L’emozione tradita da Giorgia Meloni dopo le consultazioni, dopo aver ricevuto l’incarico di formare il governo dal presidente della Repubblica, Sergio Mattarella, mentre leggeva i nomi dei ministri del suo esecutivo, al passaggio di consegne con Mario Draghi, oggi, nel suo intervento alla Camera è stata sostituita dalla versione della premier decisa come l’abbiamo conosciuta nei comizi elettorali e anche dai banchi dell’opposizione.
Non tanto nei toni, sicuramente più pacati rispetto ai tempi in cui urlava di essere Giorgia, una donna, una madre, una cristiana, neanche nei temi, sempre gli stessi, quanto più negli attacchi velati ma chiari verso chi prima era al governo e che invece ora si troverà a votare contro.
La nuova veste di Meloni, anche nel discorso alla Camera per la fiducia
I ringraziamenti doverosi prima, al presidente della Repubblica, Sergio Mattarella, agli alleati e al suo partito, anche a Mario Draghi, il suo predecessore che solo lei non ha appoggiato nella precedente esperienza di governo. Al popolo italiano che l’ha votata, ai vertici delle istituzioni europee, alle donne. A quelle che hanno combattuto e che hanno fatto in modo che lei arrivasse là, a essere la prima presidentessa del Consiglio.

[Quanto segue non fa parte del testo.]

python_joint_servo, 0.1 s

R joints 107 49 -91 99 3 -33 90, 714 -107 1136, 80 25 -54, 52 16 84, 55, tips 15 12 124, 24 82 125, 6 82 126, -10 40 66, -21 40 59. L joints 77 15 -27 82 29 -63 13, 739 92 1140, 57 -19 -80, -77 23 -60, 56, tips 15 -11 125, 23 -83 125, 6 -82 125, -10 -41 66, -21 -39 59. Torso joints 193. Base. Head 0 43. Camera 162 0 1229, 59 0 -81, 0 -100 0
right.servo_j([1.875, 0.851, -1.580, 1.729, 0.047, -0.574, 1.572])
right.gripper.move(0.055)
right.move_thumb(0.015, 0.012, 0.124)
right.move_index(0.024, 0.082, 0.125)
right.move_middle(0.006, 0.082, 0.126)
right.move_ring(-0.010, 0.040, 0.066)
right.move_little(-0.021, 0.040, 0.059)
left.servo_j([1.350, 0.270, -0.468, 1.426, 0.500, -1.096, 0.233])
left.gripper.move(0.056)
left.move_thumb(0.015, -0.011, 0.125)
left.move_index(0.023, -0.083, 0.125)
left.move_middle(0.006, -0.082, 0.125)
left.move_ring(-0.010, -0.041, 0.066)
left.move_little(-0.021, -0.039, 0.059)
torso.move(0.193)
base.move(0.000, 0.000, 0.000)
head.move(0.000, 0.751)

Poi qualche bordata, alle opposizioni, come quando c’era lei a non supportare, meglio: non votare la fiducia ai vari esecutivi che nel corso del tempo si sono susseguiti alla guida dell’Italia. E forse sarà stata l’abitudine, ma comunque non era il momento di ricordare quanto successo nella gestione della pandemia, quello che si è fatto in Europa, bollare il reddito di cittadinanza come una sconfitta. Era il momento delle proposte – che in parte sono state fatte – perché è su quello che si deve votare la fiducia a un governo, a prescindere dal fatto che si sia appena insediato o meno.

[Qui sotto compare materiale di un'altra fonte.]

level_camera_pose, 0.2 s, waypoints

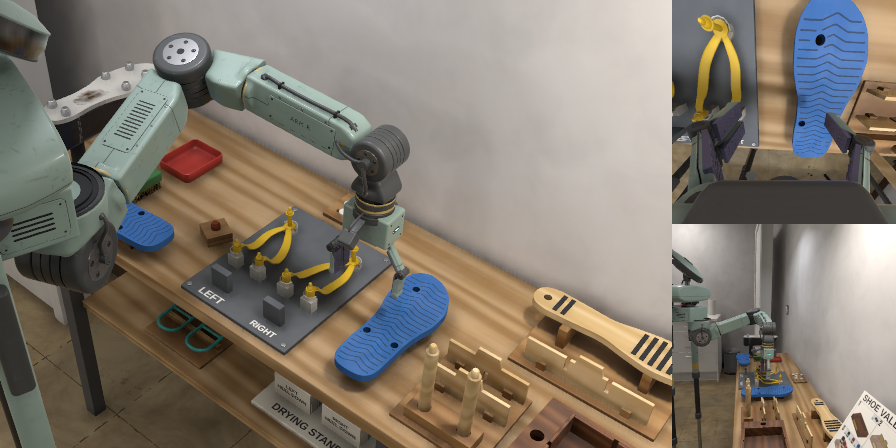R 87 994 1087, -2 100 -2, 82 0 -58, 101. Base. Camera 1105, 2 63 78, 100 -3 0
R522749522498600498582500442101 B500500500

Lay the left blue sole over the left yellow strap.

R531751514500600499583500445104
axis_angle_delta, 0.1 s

Certo, i toni sono cambiati, dicevamo, sono diventati più morbidi, sicuramente istituzionali, ed è là che si vede di più la nuova veste di Meloni, una Meloni 2.0 che però aveva iniziato a studiare da premier già dai tempi della campagna elettorale, se non da prima.
In generale, comunque, è stata lei: lei che è partita dal basso, dalla militanza e dalle manifestazioni, ed è arrivata fino a diventare la prima donna a capo di un governo della Repubblica italiana. E nel secondo intervento riesce anche a rialzare i toni, poco, ma lo fa.

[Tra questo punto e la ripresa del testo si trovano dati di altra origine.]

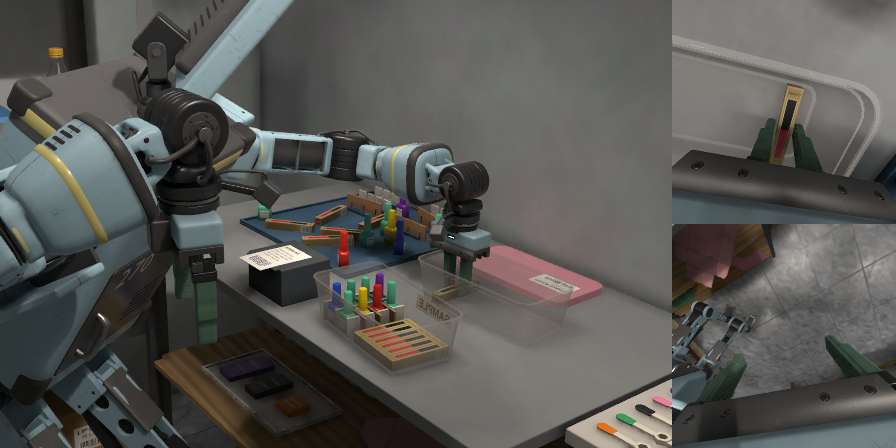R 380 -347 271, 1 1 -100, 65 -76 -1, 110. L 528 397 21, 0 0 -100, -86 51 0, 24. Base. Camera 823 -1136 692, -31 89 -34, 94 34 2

Le proposte di Meloni forse non bastano
Tornando alle proposte, però, avere le mani legate dalla crisi energetica, dalle sanzioni alla Russia e quindi dal rispetto del collocamento dell’Italia nel quadrante atlantista, non può non essere considerato, perché prima vengono i problemi da risolvere, quelli che mettono in ginocchio, come giustamente ha detto, le imprese e le famiglie, ma ecco: c’è anche altro.
Non solo il presidenzialismo, anzi il semipresidenzialismo alla francese, di cui ha parlato per la prima volta pubblicamente, non solo un nuovo patto fiscale che, in pratica, va contro quello che propone il suo alleato di governo Matteo Salvini. Non solo una lotta alle mafie e all’immigrazione che sembrano quasi retorica, e non per la convinzione con cui ne ha parlato, quanto perché nel concreto come verrà fatta battaglia non si sa.
Il lavoro sarà fondamentale, certo, così come la sanità, e troppo poco è stato detto anche in quel senso. Solo qualche spolverata di sana propaganda sull’immigrazione, appunto, sulla cannabis, sul Pnrr, sulla famiglia e sulla natalità. L’aborto, i diritti civili, poi, sono stati citati solo per dimostrare che non verrà cambiato nulla, ma forse i disegni di legge che sono stati proposti non vanno proprio nella direzione indicata, e forse qualche parola in più sarebbe servita.